Beyond Meat was one of the most heavily shorted stocks in the U.S. As retail investors bought up shares en masse, short sellers were forced to repurchase them to cover their positions, triggering a price spike. According to data from research firm S3 Partners, short sellers have incurred losses of roughly $50 million since the rally began.

Despite its sudden popularity, Beyond Meat’s fundamentals remain bleak. The company continues to lose money, revenues are declining, and the debt conversion was more of a survival tactic than a strategic breakthrough. “There’s no comprehensive explanation of how the company can fundamentally change its position and operate as a profitable business,” Tom Bruni of Stocktwits told MarketWatch.
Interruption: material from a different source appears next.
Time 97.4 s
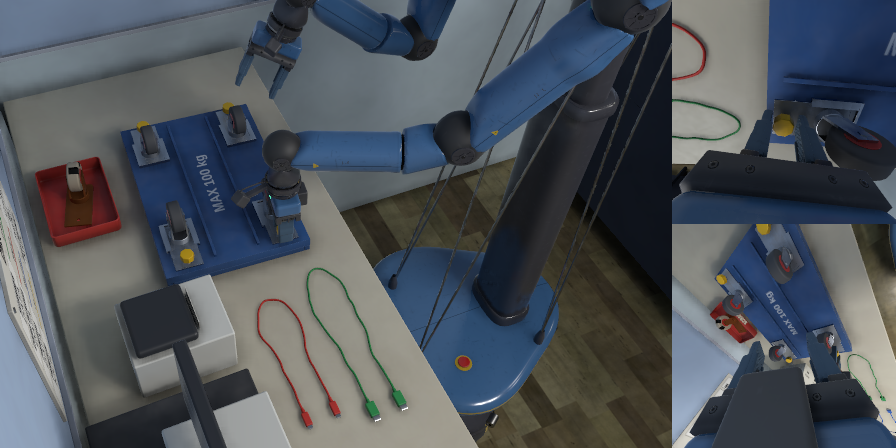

In the second quarter, Beyond Meat reported a 20% year-over-year drop in revenue to $75 million, missing expectations. The broader U.S. plant-based food sector is also struggling: according to the Good Food Institute, revenue in the market has fallen 18% over the past two years to $1.17 billion.

For now, Beyond Meat’s recovery appears powered more by momentum than meatless innovation, another reminder that in today’s market, narrative can be just as powerful as numbers.